Sang ayah hanya menggeleng-gekengkan kepala, heran kenapa anaknya seperti ini, pusing rasanya.

Anak itu membawa tukang-tukang yang bisa membantunya untuk mendekor, mobil truk yang membawa tenda, beberapa kameramen yang mempersilahkan tempat yang paling menawan dan banyak hal lain.

Tama tidak mempermasalah itu.

"Dewa mau nyatain cinta sama pacar. Nggak usah bingung atau tanya-tanya lagi," ucap cowok itu saat melintas di dekat Tama dengan membawa tangga dipundaknya.

"Lah." Tama berusaha mencerna kembali ucapa Dewa. "Nyatain cinta ke pacar?" Apa maksudnya?

Lagian ini sudah seperti pesta kerjaan yang sangat mewah jika untuk mengatakan cinta saja.
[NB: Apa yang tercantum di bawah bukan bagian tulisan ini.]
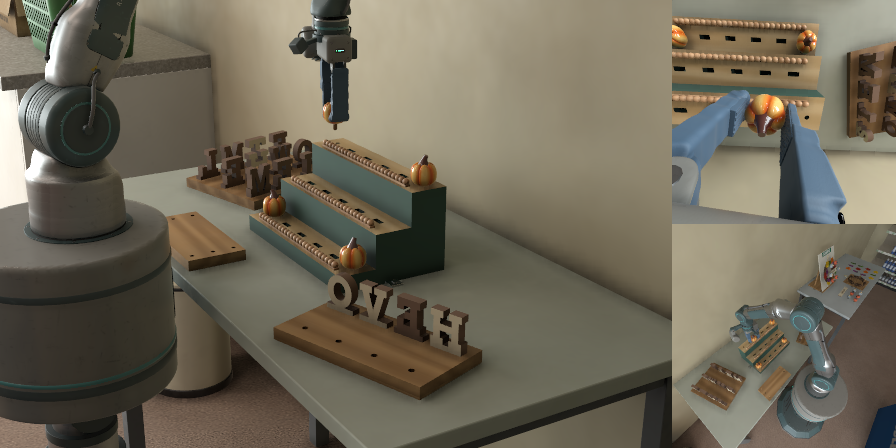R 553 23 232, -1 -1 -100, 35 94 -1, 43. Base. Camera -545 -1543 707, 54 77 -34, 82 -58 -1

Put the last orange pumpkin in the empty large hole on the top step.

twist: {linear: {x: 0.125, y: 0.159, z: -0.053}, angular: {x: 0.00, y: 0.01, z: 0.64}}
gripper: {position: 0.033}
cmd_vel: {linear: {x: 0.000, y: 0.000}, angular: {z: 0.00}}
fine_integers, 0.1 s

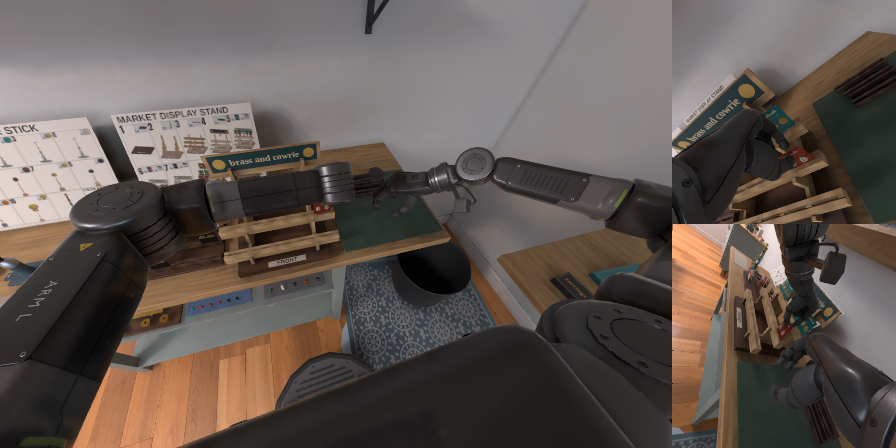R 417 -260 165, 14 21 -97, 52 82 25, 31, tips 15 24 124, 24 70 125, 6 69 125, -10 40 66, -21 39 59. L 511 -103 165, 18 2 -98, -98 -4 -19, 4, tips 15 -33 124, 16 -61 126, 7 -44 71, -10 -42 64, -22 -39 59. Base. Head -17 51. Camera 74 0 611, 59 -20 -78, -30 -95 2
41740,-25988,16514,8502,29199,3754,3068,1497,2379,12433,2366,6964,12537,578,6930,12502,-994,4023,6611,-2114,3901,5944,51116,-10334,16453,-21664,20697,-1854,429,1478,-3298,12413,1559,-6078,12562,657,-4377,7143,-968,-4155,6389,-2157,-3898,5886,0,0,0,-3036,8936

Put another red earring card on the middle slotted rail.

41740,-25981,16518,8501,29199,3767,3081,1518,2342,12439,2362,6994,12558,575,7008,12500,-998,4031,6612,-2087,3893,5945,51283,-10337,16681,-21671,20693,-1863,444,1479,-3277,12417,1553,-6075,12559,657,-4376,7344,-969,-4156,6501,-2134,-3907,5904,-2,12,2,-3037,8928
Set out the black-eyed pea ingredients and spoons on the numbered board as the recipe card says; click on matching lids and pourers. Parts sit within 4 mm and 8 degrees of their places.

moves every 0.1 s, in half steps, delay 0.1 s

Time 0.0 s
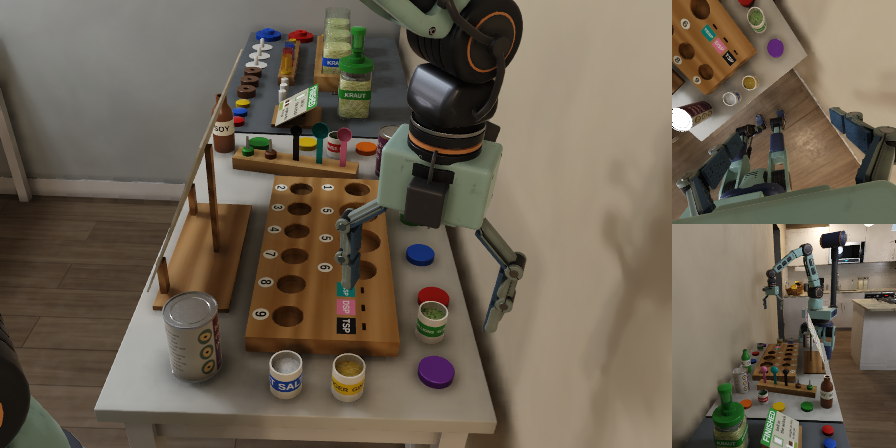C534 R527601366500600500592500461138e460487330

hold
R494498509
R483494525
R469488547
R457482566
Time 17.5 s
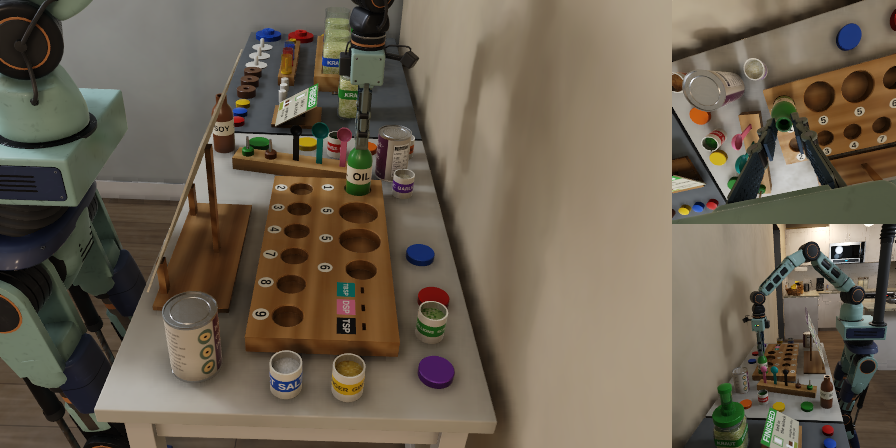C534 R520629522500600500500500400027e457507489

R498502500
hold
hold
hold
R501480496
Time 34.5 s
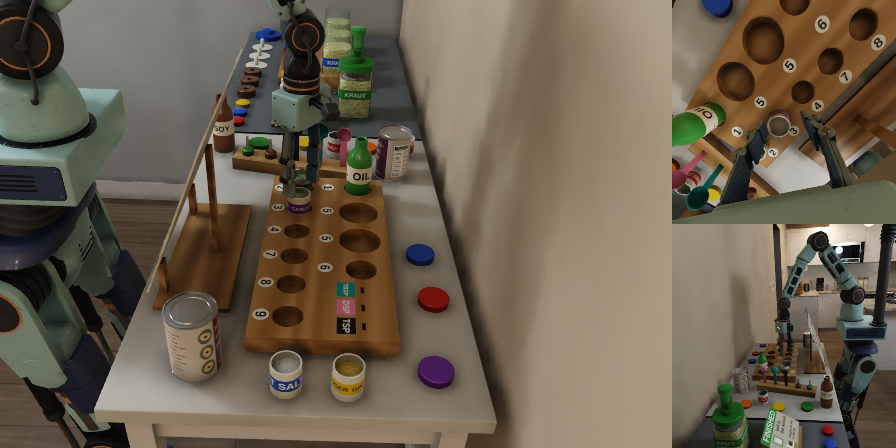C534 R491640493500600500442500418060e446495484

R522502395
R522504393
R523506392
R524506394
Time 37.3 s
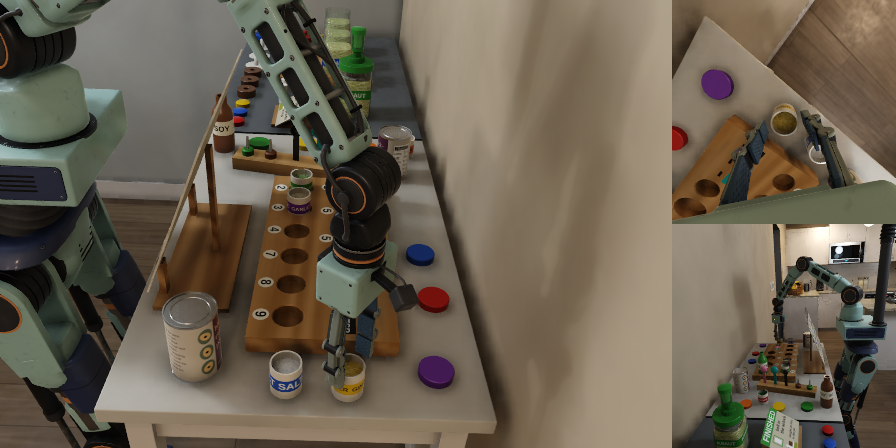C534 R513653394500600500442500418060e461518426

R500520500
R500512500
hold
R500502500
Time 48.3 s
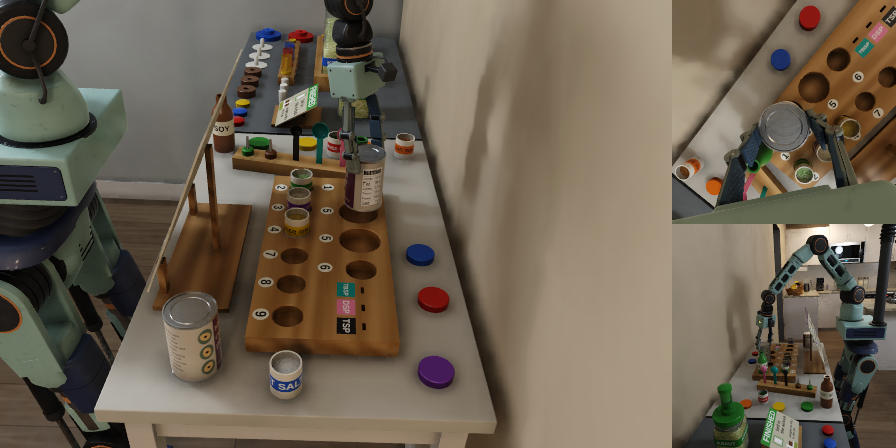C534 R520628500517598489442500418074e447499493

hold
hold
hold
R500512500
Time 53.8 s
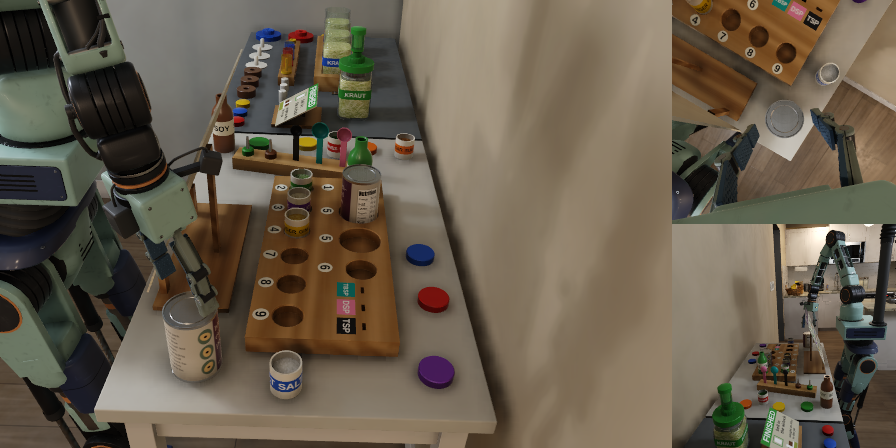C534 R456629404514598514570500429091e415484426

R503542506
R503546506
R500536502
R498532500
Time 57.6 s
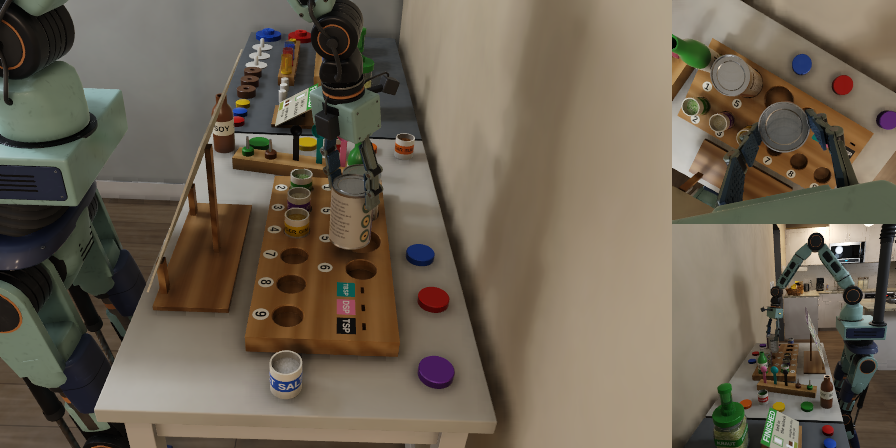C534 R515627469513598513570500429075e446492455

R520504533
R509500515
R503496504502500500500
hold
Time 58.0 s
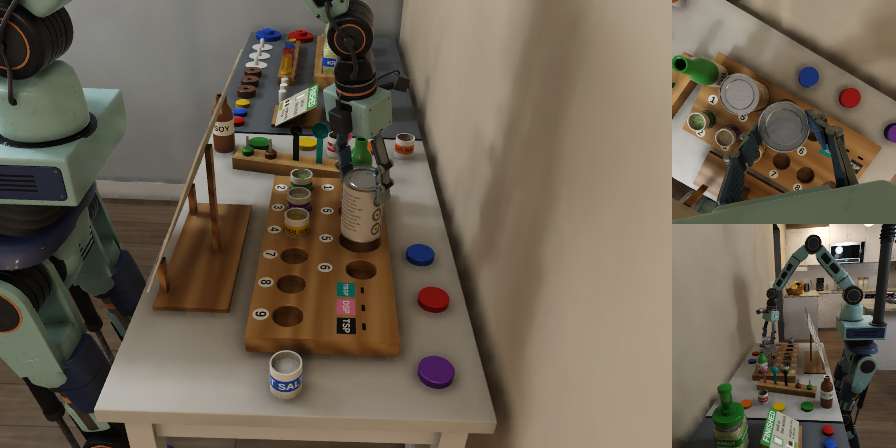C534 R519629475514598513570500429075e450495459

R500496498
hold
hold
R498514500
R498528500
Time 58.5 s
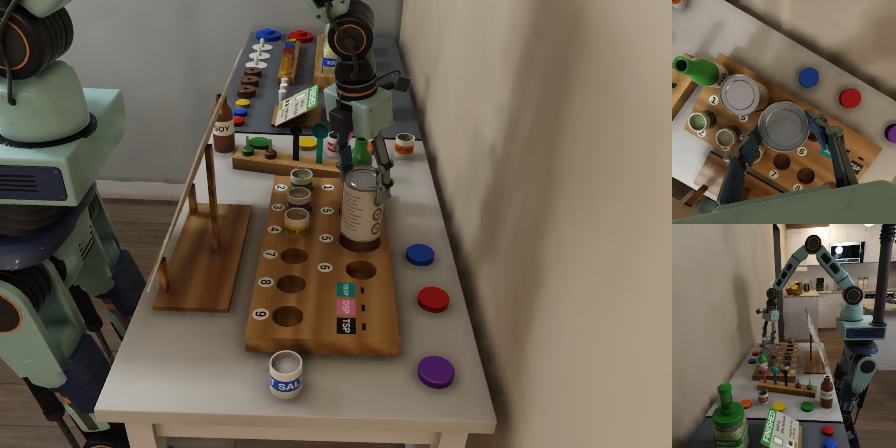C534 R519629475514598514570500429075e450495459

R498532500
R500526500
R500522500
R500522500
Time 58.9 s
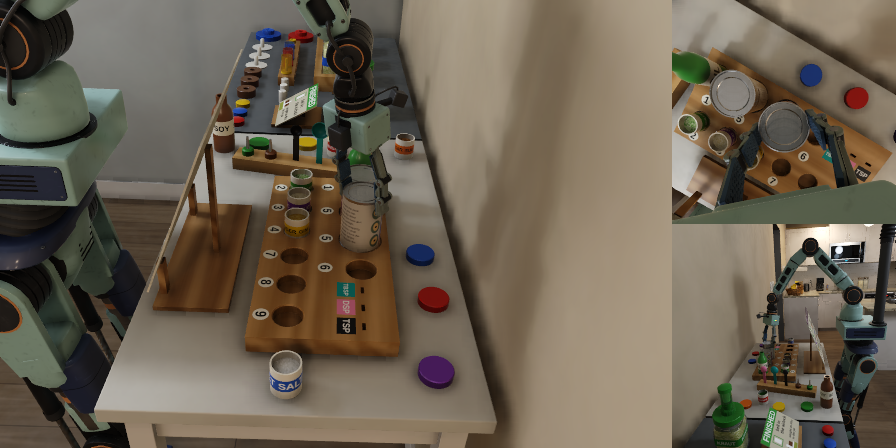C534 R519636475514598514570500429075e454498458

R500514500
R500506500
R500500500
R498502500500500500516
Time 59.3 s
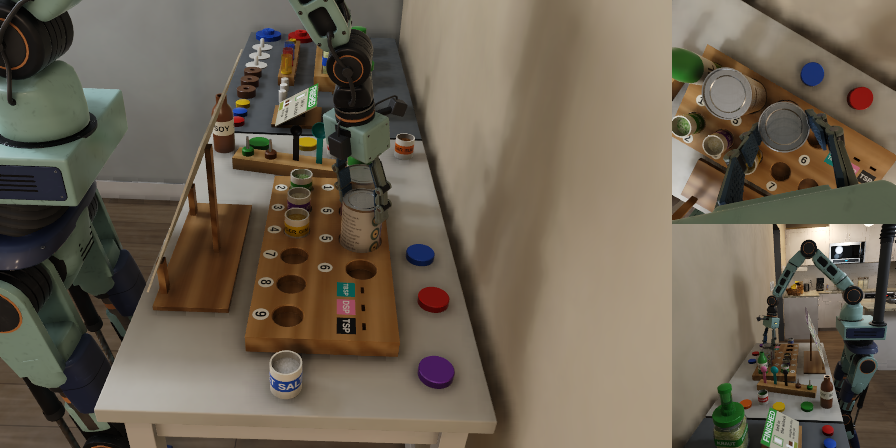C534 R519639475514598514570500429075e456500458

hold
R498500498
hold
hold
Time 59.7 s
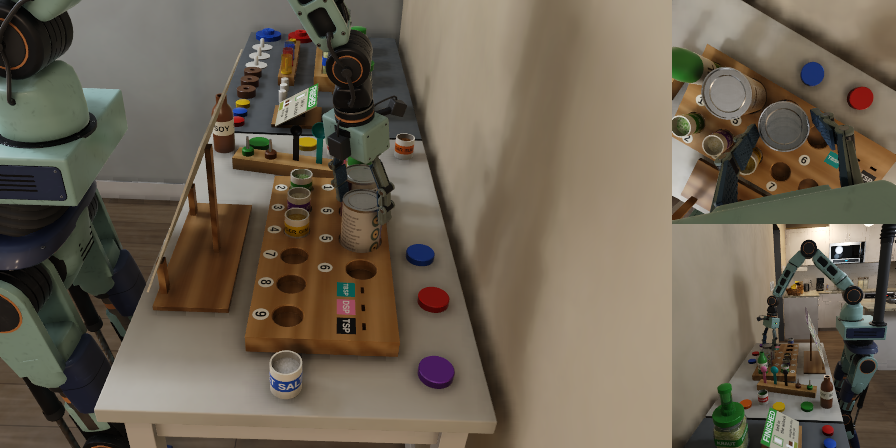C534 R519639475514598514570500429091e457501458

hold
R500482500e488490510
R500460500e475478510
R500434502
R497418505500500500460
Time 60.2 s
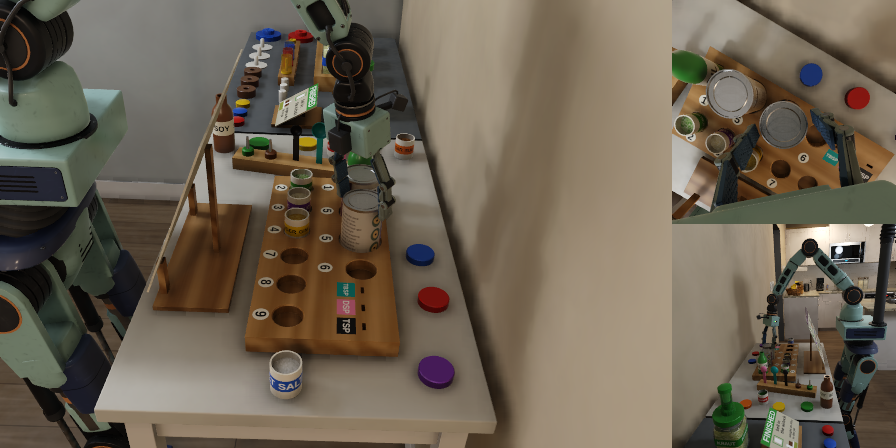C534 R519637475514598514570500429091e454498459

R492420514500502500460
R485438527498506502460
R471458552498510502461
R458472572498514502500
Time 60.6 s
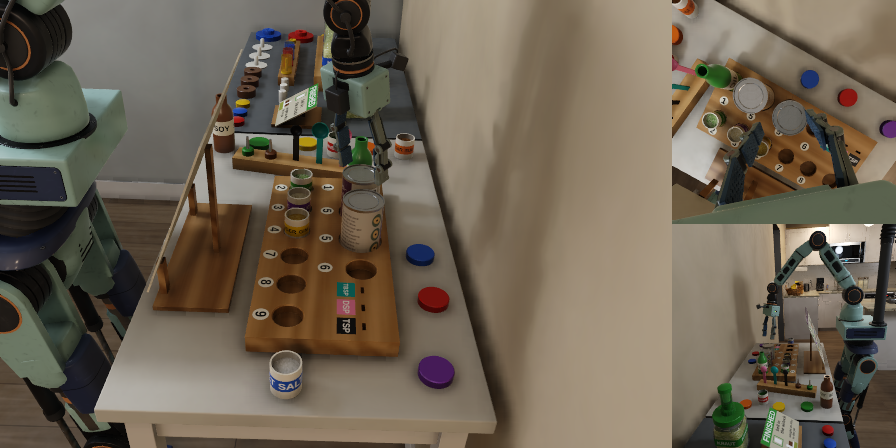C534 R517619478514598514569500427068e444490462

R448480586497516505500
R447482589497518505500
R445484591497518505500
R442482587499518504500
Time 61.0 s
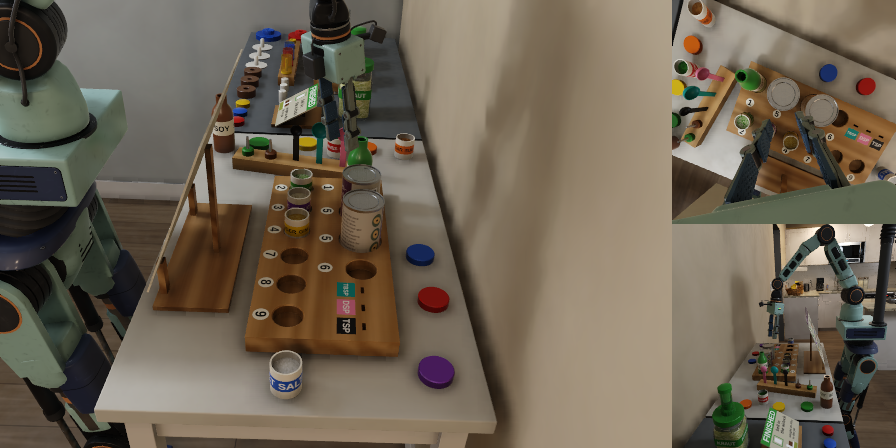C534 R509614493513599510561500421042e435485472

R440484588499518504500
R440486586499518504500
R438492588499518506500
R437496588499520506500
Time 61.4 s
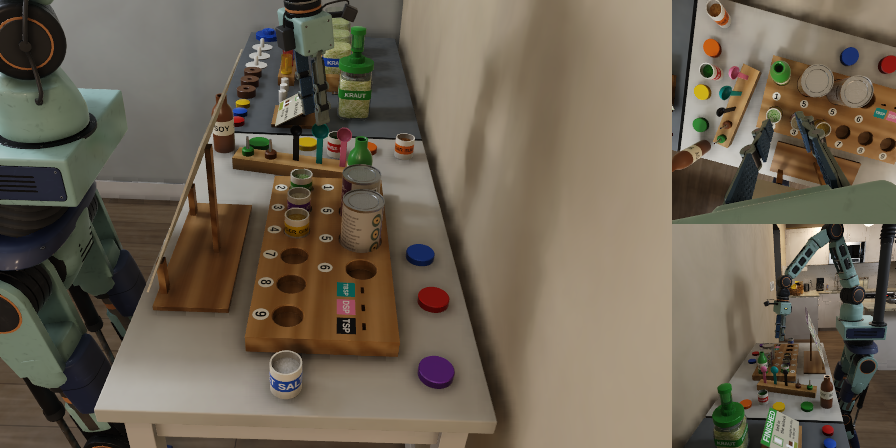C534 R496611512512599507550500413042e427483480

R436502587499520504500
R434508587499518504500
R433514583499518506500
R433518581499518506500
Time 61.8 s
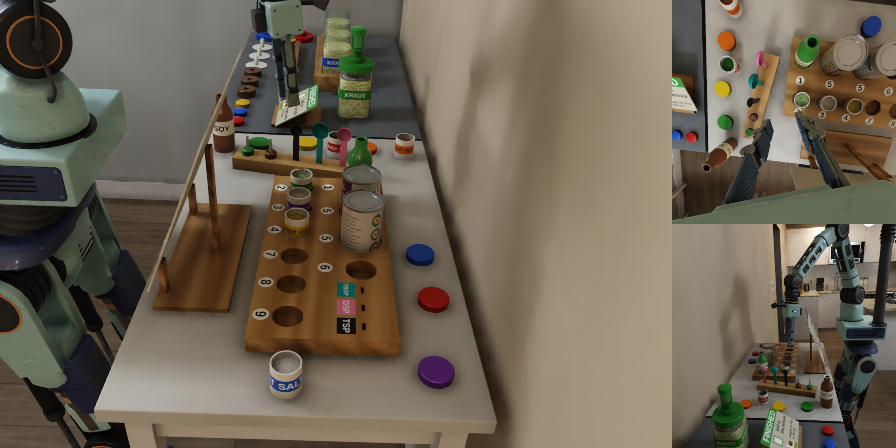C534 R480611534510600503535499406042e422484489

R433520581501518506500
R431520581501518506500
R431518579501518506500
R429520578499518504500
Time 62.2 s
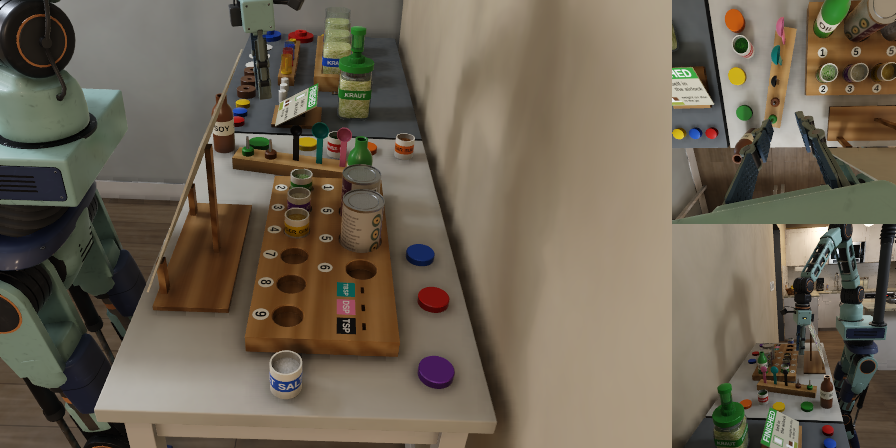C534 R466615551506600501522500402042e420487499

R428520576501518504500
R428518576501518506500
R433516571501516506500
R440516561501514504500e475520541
Laki-laki itu tidak marah, Tana tertawa dihadapan dengan tingkah Dewa yang kadang di luar nalar. "Waduh, kamu sudah besar ternyata."

"Tidak terasa, waktu kamu masih bayi ada saja proyek baru kamu. Pusing ayah ngadepinnya, bahkan sampe kamu besar pun tetap sama." Mendengar itu Dewa hanya ber-oh-ria, tak ingin menanggapi lanjut. Kalian tau? Sebenarnya tidak ada yang salah dengan Tama, dia sungguh menyayangi sang putra, tapi memang ia bingung cara menyampaikan hal itu dengan kata-kata ataupun perlakuan.

"Siapa nama perempuan yang beruntung itu? Ayah kenal dengan dia?" Tanya Tama penasaran.

Dewa memang tidak pernah bercerita apa-apa kepada ayah atau ibunya selama ini. "Panggil aja Ajal. Cewe cantik yang cuman nunggu waktu kematian doang."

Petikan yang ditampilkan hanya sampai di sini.